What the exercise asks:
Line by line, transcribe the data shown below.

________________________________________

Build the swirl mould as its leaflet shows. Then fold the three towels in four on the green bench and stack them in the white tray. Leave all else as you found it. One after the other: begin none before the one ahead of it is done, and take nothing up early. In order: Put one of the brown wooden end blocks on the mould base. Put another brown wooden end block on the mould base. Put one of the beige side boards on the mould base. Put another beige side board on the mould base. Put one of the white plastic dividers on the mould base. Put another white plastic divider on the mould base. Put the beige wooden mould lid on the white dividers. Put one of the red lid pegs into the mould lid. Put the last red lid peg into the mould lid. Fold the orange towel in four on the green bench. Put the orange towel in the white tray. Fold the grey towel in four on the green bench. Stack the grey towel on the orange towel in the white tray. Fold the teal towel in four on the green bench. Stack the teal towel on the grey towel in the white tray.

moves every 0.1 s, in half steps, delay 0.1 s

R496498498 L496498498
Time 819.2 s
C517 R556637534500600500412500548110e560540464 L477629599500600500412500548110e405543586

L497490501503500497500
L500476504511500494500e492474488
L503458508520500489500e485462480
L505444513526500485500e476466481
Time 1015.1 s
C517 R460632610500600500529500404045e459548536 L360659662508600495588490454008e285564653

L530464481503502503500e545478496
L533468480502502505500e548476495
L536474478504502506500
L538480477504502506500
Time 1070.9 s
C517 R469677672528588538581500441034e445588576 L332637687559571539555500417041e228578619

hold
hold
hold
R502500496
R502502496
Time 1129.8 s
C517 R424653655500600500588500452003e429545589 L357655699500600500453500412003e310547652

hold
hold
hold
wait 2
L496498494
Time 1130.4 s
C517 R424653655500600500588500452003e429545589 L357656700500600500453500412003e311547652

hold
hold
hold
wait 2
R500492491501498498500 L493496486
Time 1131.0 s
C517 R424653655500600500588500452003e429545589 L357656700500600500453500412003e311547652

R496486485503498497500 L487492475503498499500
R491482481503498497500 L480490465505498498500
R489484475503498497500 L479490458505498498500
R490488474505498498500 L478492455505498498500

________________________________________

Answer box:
Build the swirl mould as its leaflet shows. Then fold the three towels in four on the green bench and stack them in the white tray. Leave all else as you found it. One after the other: begin none before the one ahead of it is done, and take nothing up early. In order: Put one of the brown wooden end blocks on the mould base. Put another brown wooden end block on the mould base. Put one of the beige side boards on the mould base. Put another beige side board on the mould base. Put one of the white plastic dividers on the mould base. Put another white plastic divider on the mould base. Put the beige wooden mould lid on the white dividers. Put one of the red lid pegs into the mould lid. Put the last red lid peg into the mould lid. Fold the orange towel in four on the green bench. Put the orange towel in the white tray. Fold the grey towel in four on the green bench. Stack the grey towel on the orange towel in the white tray. Fold the teal towel in four on the green bench. Stack the teal towel on the grey towel in the white tray.

moves every 0.1 s, in half steps, delay 0.1 s

R496498498 L496498498
Time 819.2 s
C517 R556637534500600500412500548110e560540464 L477629599500600500412500548110e405543586

L497490501503500497500
L500476504511500494500e492474488
L503458508520500489500e485462480
L505444513526500485500e476466481
Time 1015.1 s
C517 R460632610500600500529500404045e459548536 L360659662508600495588490454008e285564653

L530464481503502503500e545478496
L533468480502502505500e548476495
L536474478504502506500
L538480477504502506500
Time 1070.9 s
C517 R469677672528588538581500441034e445588576 L332637687559571539555500417041e228578619

hold
hold
hold
R502500496
R502502496
Time 1129.8 s
C517 R424653655500600500588500452003e429545589 L357655699500600500453500412003e310547652

hold
hold
hold
wait 2
L496498494
Time 1130.4 s
C517 R424653655500600500588500452003e429545589 L357656700500600500453500412003e311547652

hold
hold
hold
wait 2
R500492491501498498500 L493496486
Time 1131.0 s
C517 R424653655500600500588500452003e429545589 L357656700500600500453500412003e311547652

R496486485503498497500 L487492475503498499500
R491482481503498497500 L480490465505498498500
R489484475503498497500 L479490458505498498500
R490488474505498498500 L478492455505498498500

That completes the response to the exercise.